A raise is a sales process. You are the product, the investors are your pipeline, and a term sheet is a closed deal. Once you see it that way, the moves are the same ones any competent sales team already knows: fill the top of the funnel, work deals in parallel, create urgency, and close on a timeline. The founders who raise quickly are rarely the ones with the best companies. They are the ones who ran the best process.

Sequential is how raises die

Running investors one at a time feels careful and is fatal. Every no costs you weeks before you even start the next conversation. You have no leverage, because no investor feels any competition for the deal. And worst of all, you go stale. “We have been raising for five months” is a sentence that ends rounds, because investors assume that if the round were good, it would have closed by now. Time on the market is read as a defect, fairly or not.

The same conversations, two ways
Sequential: one investor at a time~5 months, no leverage
Parallel: the whole pipeline at once~6 weeks, real leverage
starttimeclose
Sequential outreach stretches the raise across months and gives away your leverage. Running the pipeline in parallel compresses it into weeks and makes the offers arrive close enough together to create real competition.

Parallel creates the only leverage you have

When you start every conversation at once, the offers tend to arrive around the same time, and that simultaneity is the entire source of your leverage. A term sheet from one investor changes how every other investor behaves, because now there is a clock and a competitor. This is not a manipulation tactic. It is the natural result of good timing, and it is the difference between setting your own terms and accepting whatever the single interested party offers.
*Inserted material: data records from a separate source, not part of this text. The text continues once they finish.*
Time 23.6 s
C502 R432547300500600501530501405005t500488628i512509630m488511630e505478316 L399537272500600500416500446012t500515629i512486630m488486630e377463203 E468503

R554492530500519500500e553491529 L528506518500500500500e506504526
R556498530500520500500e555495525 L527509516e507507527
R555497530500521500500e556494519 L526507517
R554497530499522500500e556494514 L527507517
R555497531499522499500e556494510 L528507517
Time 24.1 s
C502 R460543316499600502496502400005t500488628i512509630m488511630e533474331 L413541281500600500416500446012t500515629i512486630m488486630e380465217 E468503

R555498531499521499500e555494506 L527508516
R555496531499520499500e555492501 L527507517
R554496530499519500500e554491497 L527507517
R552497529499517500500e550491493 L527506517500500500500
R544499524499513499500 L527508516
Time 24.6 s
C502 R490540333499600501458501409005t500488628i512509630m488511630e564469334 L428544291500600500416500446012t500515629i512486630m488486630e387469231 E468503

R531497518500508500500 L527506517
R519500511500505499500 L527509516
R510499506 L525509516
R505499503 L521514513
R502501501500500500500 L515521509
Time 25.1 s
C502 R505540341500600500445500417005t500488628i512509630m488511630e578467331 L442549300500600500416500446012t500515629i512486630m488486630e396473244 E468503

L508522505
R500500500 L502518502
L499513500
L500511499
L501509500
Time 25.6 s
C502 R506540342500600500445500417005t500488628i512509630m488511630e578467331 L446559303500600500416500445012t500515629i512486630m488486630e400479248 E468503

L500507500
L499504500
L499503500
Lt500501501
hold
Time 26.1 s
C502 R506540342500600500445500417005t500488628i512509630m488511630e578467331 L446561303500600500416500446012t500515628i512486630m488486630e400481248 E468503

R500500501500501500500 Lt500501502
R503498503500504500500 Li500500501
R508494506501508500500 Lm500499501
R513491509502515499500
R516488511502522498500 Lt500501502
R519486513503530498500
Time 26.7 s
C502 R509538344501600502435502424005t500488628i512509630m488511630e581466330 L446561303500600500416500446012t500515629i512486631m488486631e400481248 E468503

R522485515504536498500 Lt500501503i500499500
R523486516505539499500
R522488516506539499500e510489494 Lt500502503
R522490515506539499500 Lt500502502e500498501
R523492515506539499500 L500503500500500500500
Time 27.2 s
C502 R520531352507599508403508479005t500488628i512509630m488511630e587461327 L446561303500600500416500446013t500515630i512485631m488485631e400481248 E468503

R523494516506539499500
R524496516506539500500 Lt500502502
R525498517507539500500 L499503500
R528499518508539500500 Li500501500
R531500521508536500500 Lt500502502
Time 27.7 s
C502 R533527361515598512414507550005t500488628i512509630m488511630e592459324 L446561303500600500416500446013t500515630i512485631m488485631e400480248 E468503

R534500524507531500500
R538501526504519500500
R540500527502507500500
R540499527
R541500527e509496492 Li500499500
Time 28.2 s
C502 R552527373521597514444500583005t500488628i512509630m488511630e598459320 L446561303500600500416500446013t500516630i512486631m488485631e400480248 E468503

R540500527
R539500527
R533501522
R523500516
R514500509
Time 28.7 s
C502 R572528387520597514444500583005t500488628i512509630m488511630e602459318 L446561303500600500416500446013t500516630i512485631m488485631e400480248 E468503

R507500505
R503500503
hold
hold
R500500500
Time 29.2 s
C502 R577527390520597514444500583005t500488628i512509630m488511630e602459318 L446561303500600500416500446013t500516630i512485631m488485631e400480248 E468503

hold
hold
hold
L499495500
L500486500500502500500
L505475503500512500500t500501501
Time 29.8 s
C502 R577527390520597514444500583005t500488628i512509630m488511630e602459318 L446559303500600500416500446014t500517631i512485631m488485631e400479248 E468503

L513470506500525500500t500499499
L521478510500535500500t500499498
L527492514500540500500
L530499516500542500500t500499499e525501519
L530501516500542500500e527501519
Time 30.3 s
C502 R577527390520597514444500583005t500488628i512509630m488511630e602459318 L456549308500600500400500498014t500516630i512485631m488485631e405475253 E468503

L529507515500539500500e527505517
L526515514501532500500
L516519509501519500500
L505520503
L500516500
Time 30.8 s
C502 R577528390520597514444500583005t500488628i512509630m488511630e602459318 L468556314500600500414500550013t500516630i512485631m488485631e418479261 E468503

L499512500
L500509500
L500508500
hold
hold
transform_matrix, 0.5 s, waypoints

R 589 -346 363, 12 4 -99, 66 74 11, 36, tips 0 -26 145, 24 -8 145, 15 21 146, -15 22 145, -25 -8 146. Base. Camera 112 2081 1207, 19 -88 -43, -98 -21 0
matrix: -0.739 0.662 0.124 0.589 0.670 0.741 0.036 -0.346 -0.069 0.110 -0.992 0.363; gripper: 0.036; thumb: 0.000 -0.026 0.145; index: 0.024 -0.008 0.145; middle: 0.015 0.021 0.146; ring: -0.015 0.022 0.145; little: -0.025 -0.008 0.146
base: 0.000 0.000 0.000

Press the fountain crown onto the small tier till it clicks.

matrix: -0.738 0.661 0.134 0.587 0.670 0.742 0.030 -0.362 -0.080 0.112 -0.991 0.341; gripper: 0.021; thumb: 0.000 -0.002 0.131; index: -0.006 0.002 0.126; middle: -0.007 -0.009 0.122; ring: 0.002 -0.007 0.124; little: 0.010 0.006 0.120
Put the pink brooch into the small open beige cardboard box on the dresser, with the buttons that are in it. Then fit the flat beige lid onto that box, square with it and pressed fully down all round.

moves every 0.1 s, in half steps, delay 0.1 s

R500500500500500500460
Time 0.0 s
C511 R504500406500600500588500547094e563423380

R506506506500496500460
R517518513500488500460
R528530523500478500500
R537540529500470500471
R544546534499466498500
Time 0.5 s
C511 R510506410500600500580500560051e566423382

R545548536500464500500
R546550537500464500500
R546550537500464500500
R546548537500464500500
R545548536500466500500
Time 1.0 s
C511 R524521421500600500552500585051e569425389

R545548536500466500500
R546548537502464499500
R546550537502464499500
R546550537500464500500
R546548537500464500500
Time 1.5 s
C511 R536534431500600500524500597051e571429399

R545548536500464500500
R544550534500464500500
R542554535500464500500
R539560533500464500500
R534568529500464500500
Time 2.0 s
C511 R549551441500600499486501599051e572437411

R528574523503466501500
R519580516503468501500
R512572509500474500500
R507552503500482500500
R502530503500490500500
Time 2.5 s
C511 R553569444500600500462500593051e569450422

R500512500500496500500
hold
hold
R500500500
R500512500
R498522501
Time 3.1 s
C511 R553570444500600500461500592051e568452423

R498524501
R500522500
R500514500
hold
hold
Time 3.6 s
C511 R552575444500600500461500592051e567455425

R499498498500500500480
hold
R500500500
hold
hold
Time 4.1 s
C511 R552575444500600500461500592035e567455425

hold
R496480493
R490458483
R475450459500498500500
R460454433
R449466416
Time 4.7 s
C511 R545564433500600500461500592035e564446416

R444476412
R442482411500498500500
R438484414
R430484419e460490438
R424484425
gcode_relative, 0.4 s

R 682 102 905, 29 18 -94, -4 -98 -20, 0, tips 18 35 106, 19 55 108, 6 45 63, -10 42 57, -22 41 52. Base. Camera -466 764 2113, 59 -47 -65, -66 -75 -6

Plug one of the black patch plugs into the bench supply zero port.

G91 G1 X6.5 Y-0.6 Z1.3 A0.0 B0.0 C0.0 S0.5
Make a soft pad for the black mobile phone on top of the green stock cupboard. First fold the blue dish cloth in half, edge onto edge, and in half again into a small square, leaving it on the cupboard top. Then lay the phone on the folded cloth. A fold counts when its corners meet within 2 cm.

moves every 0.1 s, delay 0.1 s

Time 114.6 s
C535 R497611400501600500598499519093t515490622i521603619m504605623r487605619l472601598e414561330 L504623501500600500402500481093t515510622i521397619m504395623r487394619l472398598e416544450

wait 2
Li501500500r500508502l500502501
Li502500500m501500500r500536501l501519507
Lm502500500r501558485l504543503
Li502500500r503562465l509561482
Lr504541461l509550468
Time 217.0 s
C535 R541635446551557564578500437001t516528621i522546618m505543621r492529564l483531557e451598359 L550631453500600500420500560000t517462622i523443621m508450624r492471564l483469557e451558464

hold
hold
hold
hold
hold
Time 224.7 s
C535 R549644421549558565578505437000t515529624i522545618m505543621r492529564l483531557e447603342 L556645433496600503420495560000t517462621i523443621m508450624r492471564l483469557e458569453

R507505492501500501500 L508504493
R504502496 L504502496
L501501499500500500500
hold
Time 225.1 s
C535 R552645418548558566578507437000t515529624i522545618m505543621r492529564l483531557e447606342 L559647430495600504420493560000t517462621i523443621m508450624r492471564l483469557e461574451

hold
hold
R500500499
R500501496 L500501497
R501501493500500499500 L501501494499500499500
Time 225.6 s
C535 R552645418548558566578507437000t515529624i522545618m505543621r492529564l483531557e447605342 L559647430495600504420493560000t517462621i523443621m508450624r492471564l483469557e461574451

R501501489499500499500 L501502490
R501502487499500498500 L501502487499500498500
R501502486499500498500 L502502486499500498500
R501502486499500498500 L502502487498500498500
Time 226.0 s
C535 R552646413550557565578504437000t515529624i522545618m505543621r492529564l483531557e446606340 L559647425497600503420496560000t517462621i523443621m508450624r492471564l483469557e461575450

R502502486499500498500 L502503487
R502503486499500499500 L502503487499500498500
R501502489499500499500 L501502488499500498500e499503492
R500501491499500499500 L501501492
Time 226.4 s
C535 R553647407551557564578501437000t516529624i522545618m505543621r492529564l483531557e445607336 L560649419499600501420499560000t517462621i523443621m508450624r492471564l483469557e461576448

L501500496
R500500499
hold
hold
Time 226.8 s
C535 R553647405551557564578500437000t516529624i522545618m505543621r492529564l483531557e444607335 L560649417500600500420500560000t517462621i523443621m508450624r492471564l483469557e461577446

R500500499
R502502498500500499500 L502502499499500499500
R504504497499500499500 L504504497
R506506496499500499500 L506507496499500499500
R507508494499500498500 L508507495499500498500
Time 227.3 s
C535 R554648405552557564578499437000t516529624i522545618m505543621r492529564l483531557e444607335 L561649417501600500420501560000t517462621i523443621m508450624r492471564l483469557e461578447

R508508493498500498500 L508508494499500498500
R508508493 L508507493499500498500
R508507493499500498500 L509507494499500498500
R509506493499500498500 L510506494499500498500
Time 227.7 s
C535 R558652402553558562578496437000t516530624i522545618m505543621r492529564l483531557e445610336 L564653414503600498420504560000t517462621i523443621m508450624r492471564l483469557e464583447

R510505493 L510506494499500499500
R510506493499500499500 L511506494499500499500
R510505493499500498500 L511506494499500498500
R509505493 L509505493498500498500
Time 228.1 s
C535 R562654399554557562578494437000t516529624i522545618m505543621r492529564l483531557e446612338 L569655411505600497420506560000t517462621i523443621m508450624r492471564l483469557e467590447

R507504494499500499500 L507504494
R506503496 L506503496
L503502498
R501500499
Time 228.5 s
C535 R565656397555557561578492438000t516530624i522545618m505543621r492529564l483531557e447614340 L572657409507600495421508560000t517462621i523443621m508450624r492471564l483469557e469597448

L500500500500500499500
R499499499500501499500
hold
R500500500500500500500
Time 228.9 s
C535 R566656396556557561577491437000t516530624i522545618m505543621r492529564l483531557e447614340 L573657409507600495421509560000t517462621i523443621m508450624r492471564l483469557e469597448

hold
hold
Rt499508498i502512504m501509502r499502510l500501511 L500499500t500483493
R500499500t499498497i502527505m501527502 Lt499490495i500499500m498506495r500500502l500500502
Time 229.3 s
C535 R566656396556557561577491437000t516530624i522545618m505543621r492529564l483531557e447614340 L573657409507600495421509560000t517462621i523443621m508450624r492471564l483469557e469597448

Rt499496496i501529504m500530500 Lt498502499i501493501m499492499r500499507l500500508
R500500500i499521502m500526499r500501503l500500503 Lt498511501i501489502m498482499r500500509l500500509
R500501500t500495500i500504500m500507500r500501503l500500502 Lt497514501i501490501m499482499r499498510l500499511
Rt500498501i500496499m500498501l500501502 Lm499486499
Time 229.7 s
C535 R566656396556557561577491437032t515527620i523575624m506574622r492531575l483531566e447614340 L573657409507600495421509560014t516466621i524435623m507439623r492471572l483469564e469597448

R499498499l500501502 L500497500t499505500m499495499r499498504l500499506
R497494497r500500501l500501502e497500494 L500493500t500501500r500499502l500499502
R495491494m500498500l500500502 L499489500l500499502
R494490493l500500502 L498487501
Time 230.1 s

The leverage only exists if you can credibly walk away, which is why running a tight process and being default alive reinforce each other. A founder who must close this round will take the first term sheet. A founder who could keep going gets to choose.

Build a pipeline, not a wish list

A raise is a funnel, so plan it like one. If you want two or three term sheets, you need dozens of qualified investors at the top, because most will pass and many will never reply. Founders consistently underbuild the top of the funnel, start with eight names, watch six pass, and panic. Build the list wide and qualified from the start.

A seed raise as a funnel
Targeted, relevant investors60
40%
First meetings24
~40% of a good, specific list will take a call
38%
Second / partner meetings9
33%
Term sheets3
enough to actually have a choice
Rough but realistic conversion. To land two or three term sheets you need dozens of relevant investors at the top, which is why outreach and targeting are the real first step.

Filling the top of that funnel is its own skill, and it starts with reaching investors directly and with choosing the right ones to put on the list in the first place. A wide funnel of the wrong investors converts no better than a narrow one.

Run it on a clock

Give the raise a defined window, batch your first meetings into a tight band of a few weeks, and track every conversation in a simple spreadsheet with a next action and a date. Momentum is a feature you manufacture. When meetings cluster, your story is sharp from repetition, your energy is high, and the offers land close enough together to matter. A raise that leaks across a vague, open-ended timeline loses all of that.

Signs you are running a process, not a lottery
  • You started every first meeting inside the same two-week window
  • Every investor is tracked with a next step and a date
  • You set a target close date and worked backward from it
  • Your materials were done before outreach began, not during
  • You email the next investor only after the last one passes
The top items are process discipline. The bottom one is the tell that you are hoping rather than running, and hoping is slow.

The week-by-week shape

  1. Before week one: finish the materials and build the full qualified list. Do not start outreach with a half-built deck.
  2. Week zero: send the whole first wave of outreach at once, so the calendar fills in a cluster instead of a trickle.
  3. Weeks one to two: take first meetings in parallel, refining the pitch between them as the questions repeat.
  4. Weeks two to four: run partner meetings, answer diligence quickly, and let interested investors feel the others moving.
  5. Force decisions and close. Set a date, hold it, and use the first term sheet to bring the rest to a head.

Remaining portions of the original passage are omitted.